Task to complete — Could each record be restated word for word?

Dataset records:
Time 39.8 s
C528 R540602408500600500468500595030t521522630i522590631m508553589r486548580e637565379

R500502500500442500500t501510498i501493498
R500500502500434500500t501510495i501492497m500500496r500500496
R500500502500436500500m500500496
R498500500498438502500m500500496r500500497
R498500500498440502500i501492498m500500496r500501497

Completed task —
Time 39.8 s
C528 R540602408500600500468500595030t521522630i522590631m508553589r486548580e637565379

R500502500500442500500t501510498i501493498
R500500502500434500500t501510495i501492497m500500496r500500496
R500500502500436500500m500500496
R498500500498438502500m500500496r500500497
R498500500498440502500i501492498m500500496r500501497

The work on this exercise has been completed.